On its website, the Not Okay movement featured an essay in the self-harm section about a woman who lived through trichotillomania, a form of obsessive compulsive disorder (OCD) where she pulled out her hair. The essay, Self-Harm Revisited was written by an anonymous 28-year-old woman who compulsively pulled out her hair as a nervous tick after surviving an abusive father, being raped repeatedly, raped by her teenage-uncles and insults hurled at her from her former drug dealing, now reformed church-attending mother who insulted the way she looked because of the compulsive hair pulling.

“From age 11 to 27 I haven’t had a full head of hair, but if you met me in the street you’d never know I had this disorder because I hide it well, with weaves and wigs. I hide from people’s eyes and also as a way of trying to not pull what’s left of my own hair. Some may think it’s not self-harm but it is. It’s not your typical cutting, popping pills or punching a wall but it needs just the same amount of recognition; as many like myself, suffer in silence,” the essay said.

Alaska hopes by telling people’s stories of abuse and struggles with mental health, other people would become empathetic about the mentally ill. She wants people to understand that there are reasons why mentally ill people act the way they do. She said the shame and silence of the abuse is what keeps perpetuating the cycle of abuse, victimhood and suffering.

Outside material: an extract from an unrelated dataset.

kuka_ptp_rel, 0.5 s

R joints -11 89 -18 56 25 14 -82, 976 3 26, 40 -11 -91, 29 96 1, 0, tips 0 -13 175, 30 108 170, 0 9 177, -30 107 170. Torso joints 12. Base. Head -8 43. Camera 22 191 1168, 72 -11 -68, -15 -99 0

“A lot is going on in the country. The more we get into gender-based violence, the more we see how sexual assault impacts mental health. Because we don’t talk about it, I think that is what allowing it to happen in the families. There are so many positive things coming from us talking about these things. As well as another girl could read it and think another girl went through this as well.”

Alaska is contemplating putting trigger warnings on the graphic stories like the trichotillomania story to be sensitive of other people’s traumas.

The movement is currently working on compiling a directory of free and affordable mental health care facilities that people can access, as affordable therapy is difficult for people to access.

“The directory will be composed of organisations that offer free or reduced cost support for persons in abusive situations or with mental health issues. Services include counselling services, support groups, safe spaces and hotlines,” Alaska said. Some of the organisations will include the Rape Crisis Society, Families in Action, Wholeness and Wellness, and The Centre for Human Development.